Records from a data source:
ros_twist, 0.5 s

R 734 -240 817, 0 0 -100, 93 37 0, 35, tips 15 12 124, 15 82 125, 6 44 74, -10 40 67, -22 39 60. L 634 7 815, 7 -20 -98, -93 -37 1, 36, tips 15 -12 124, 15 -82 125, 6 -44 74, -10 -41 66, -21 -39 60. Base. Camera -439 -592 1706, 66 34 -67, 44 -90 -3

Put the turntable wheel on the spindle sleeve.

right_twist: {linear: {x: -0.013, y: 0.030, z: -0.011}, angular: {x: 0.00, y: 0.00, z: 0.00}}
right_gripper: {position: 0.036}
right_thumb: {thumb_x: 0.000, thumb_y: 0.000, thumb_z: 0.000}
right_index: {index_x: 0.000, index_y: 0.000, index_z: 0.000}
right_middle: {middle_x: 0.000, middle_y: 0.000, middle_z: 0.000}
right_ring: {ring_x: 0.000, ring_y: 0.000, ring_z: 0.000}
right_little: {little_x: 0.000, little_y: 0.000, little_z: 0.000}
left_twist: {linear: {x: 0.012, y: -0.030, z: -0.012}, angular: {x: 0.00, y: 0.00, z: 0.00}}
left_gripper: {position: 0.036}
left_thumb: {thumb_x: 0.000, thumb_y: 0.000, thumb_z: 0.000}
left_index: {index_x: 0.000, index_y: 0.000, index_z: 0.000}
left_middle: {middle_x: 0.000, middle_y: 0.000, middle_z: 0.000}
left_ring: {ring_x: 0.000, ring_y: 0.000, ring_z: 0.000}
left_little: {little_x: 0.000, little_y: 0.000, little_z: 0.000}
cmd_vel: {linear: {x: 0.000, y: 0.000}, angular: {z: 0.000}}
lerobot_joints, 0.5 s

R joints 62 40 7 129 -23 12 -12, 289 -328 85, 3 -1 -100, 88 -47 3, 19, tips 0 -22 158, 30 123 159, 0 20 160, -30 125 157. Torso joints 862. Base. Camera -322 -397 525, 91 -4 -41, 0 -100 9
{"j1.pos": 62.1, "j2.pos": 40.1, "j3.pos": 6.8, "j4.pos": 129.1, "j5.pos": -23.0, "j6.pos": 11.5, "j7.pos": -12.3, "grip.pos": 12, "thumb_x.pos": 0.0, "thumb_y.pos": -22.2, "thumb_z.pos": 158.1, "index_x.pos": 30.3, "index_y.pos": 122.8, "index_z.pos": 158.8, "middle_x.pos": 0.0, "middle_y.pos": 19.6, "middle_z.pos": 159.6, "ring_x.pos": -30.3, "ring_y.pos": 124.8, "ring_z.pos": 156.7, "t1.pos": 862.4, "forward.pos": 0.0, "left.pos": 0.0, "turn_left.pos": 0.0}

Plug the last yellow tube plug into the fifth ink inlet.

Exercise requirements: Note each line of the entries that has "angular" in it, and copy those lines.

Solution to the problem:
right_twist: {linear: {x: -0.013, y: 0.030, z: -0.011}, angular: {x: 0.00, y: 0.00, z: 0.00}}
left_twist: {linear: {x: 0.012, y: -0.030, z: -0.012}, angular: {x: 0.00, y: 0.00, z: 0.00}}
cmd_vel: {linear: {x: 0.000, y: 0.000}, angular: {z: 0.000}}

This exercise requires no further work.